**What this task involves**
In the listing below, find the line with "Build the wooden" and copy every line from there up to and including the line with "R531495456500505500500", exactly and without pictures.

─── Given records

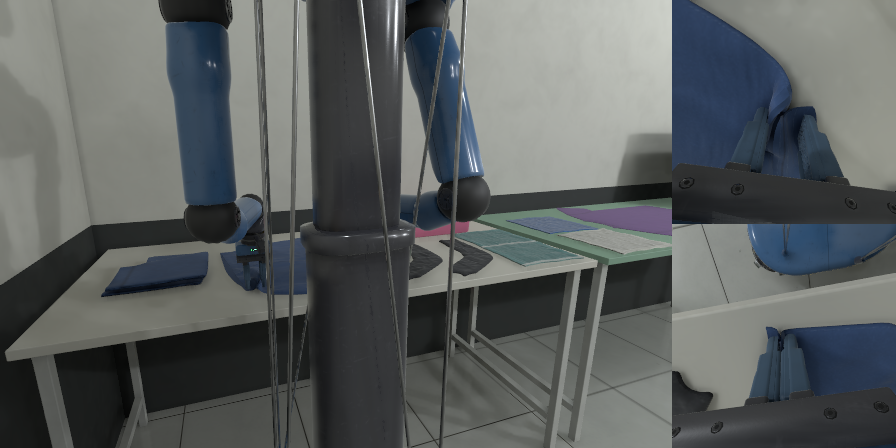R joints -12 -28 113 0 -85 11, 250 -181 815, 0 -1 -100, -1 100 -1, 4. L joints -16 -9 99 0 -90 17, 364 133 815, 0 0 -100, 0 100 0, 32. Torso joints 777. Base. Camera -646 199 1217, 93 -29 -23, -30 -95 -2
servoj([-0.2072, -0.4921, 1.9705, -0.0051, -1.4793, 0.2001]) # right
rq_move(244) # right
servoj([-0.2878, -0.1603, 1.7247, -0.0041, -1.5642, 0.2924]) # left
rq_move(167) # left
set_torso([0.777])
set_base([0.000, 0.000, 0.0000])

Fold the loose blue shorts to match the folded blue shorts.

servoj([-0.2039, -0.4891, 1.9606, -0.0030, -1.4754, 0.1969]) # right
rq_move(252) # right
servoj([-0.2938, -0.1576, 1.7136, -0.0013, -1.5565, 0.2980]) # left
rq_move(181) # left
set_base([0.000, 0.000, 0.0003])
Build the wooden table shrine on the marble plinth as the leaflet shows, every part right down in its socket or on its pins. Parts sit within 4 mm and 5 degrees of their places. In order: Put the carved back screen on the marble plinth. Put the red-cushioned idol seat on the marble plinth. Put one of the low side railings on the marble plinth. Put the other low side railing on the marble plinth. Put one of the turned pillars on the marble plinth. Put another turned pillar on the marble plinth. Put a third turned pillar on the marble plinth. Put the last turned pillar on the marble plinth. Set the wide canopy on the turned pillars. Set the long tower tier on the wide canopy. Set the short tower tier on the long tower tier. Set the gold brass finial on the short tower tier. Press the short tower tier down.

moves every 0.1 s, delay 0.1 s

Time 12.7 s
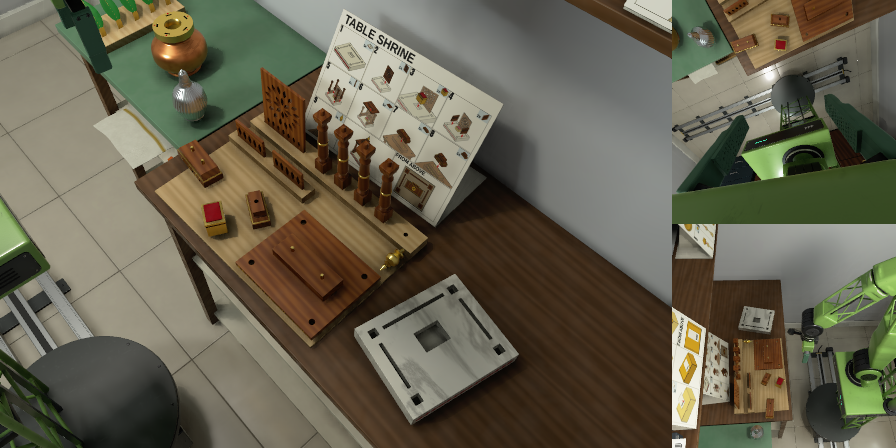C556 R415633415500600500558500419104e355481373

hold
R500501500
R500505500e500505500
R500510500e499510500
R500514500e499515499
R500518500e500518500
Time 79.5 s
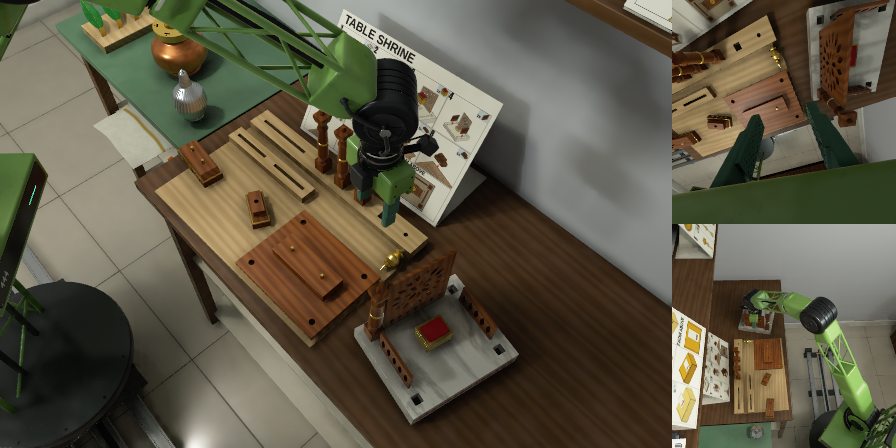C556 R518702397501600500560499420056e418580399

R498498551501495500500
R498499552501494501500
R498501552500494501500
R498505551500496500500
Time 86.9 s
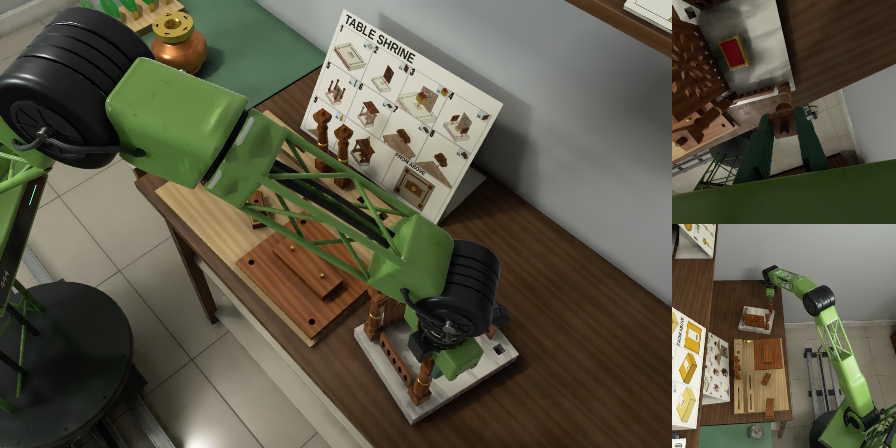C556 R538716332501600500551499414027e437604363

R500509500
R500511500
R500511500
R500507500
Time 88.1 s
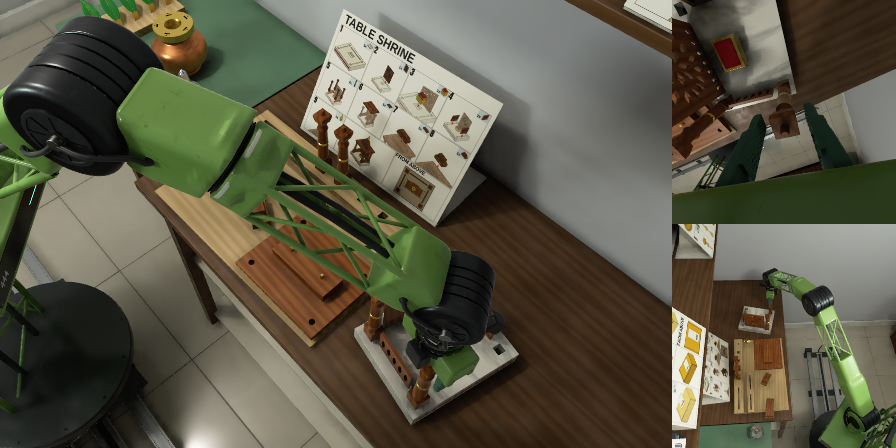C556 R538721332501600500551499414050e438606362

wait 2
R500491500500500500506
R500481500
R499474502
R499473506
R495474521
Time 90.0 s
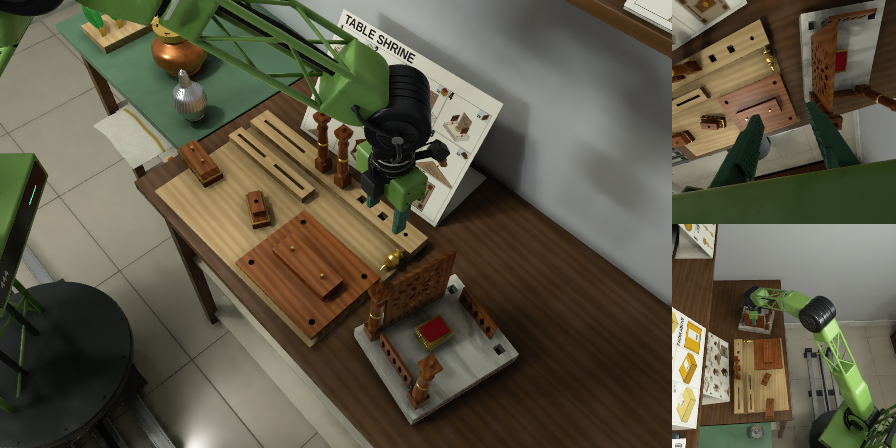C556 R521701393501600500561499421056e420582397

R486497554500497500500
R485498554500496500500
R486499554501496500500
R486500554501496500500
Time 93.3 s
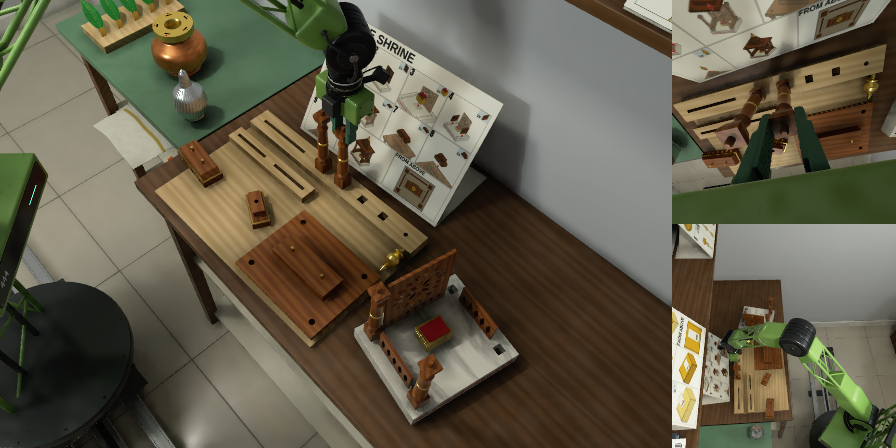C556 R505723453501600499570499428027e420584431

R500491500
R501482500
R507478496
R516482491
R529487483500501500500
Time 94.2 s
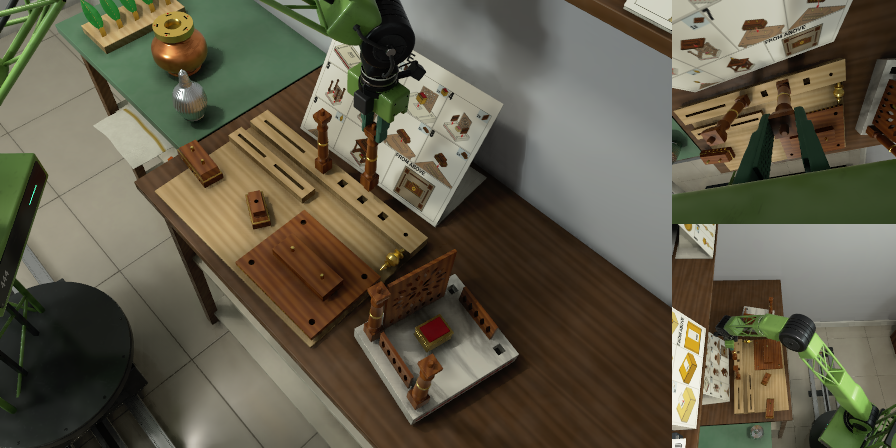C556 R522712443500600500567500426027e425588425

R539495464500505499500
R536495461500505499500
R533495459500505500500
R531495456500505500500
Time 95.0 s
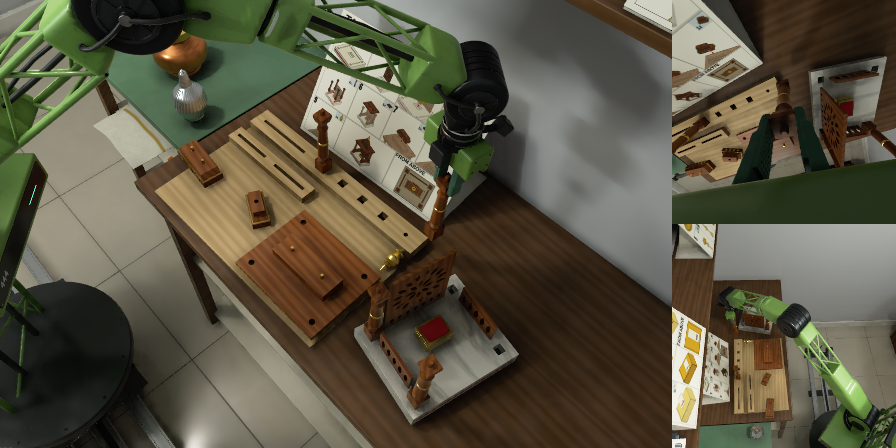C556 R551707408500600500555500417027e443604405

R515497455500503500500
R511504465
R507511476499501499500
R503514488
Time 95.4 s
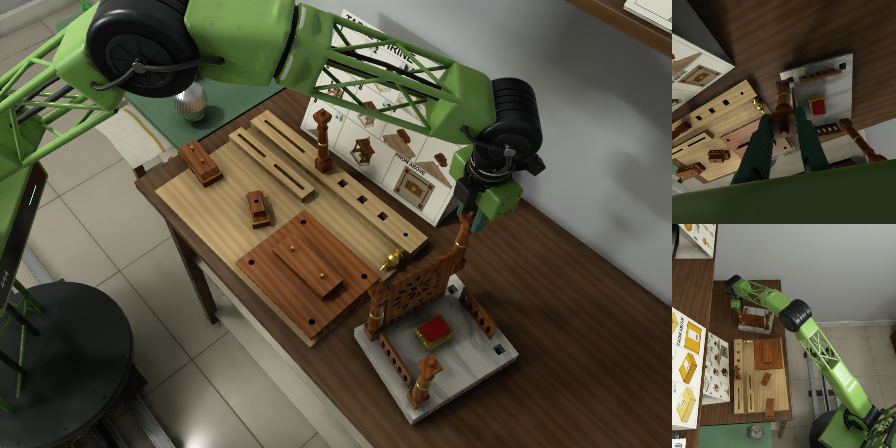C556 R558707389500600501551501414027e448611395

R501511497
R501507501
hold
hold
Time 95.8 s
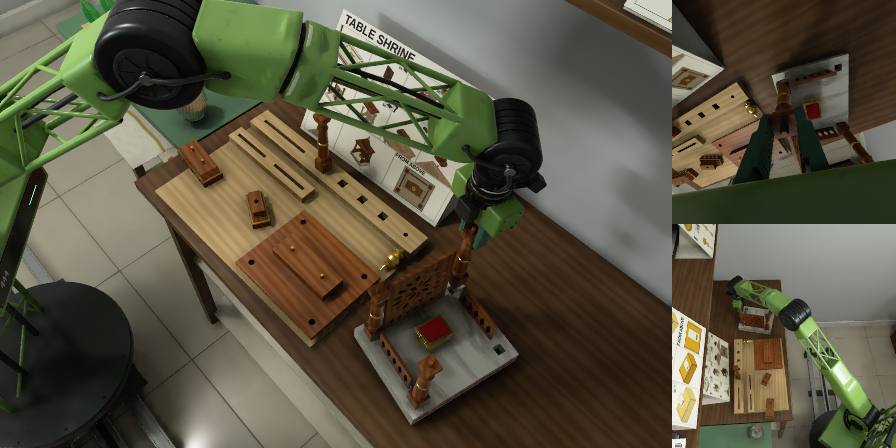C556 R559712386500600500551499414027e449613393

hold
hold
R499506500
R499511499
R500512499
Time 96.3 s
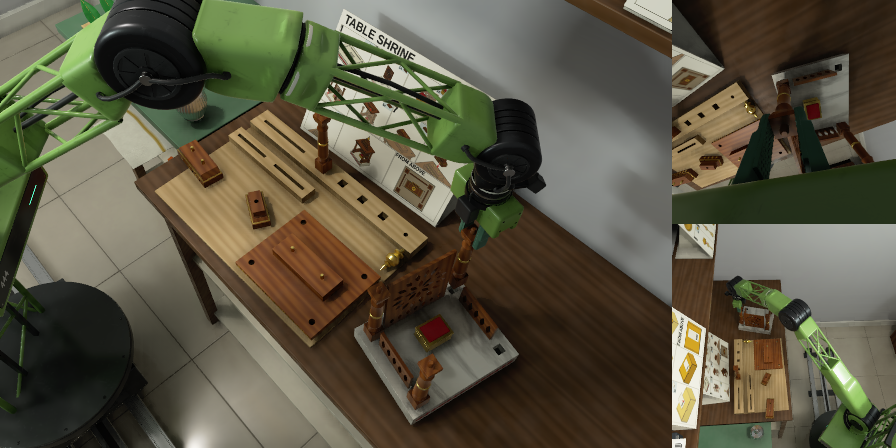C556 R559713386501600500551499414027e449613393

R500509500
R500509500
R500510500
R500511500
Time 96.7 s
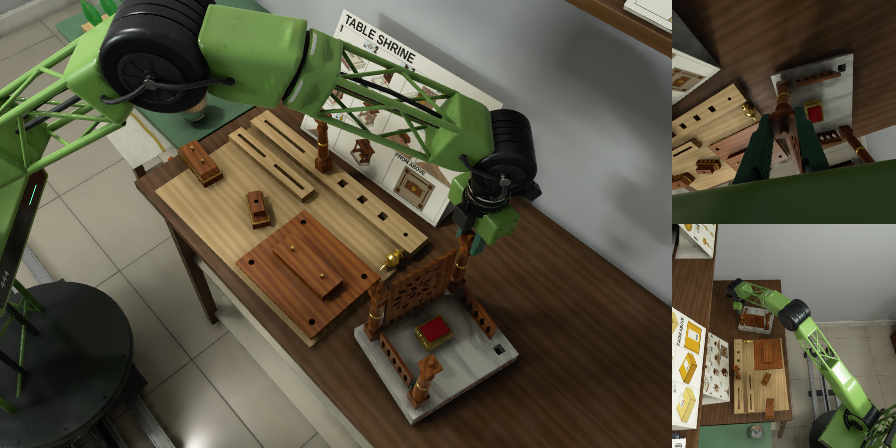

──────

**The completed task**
Build the wooden table shrine on the marble plinth as the leaflet shows, every part right down in its socket or on its pins. Parts sit within 4 mm and 5 degrees of their places. In order: Put the carved back screen on the marble plinth. Put the red-cushioned idol seat on the marble plinth. Put one of the low side railings on the marble plinth. Put the other low side railing on the marble plinth. Put one of the turned pillars on the marble plinth. Put another turned pillar on the marble plinth. Put a third turned pillar on the marble plinth. Put the last turned pillar on the marble plinth. Set the wide canopy on the turned pillars. Set the long tower tier on the wide canopy. Set the short tower tier on the long tower tier. Set the gold brass finial on the short tower tier. Press the short tower tier down.

moves every 0.1 s, delay 0.1 s

Time 12.7 s
C556 R415633415500600500558500419104e355481373

hold
R500501500
R500505500e500505500
R500510500e499510500
R500514500e499515499
R500518500e500518500
Time 79.5 s
C556 R518702397501600500560499420056e418580399

R498498551501495500500
R498499552501494501500
R498501552500494501500
R498505551500496500500
Time 86.9 s
C556 R538716332501600500551499414027e437604363

R500509500
R500511500
R500511500
R500507500
Time 88.1 s
C556 R538721332501600500551499414050e438606362

wait 2
R500491500500500500506
R500481500
R499474502
R499473506
R495474521
Time 90.0 s
C556 R521701393501600500561499421056e420582397

R486497554500497500500
R485498554500496500500
R486499554501496500500
R486500554501496500500
Time 93.3 s
C556 R505723453501600499570499428027e420584431

R500491500
R501482500
R507478496
R516482491
R529487483500501500500
Time 94.2 s
C556 R522712443500600500567500426027e425588425

R539495464500505499500
R536495461500505499500
R533495459500505500500
R531495456500505500500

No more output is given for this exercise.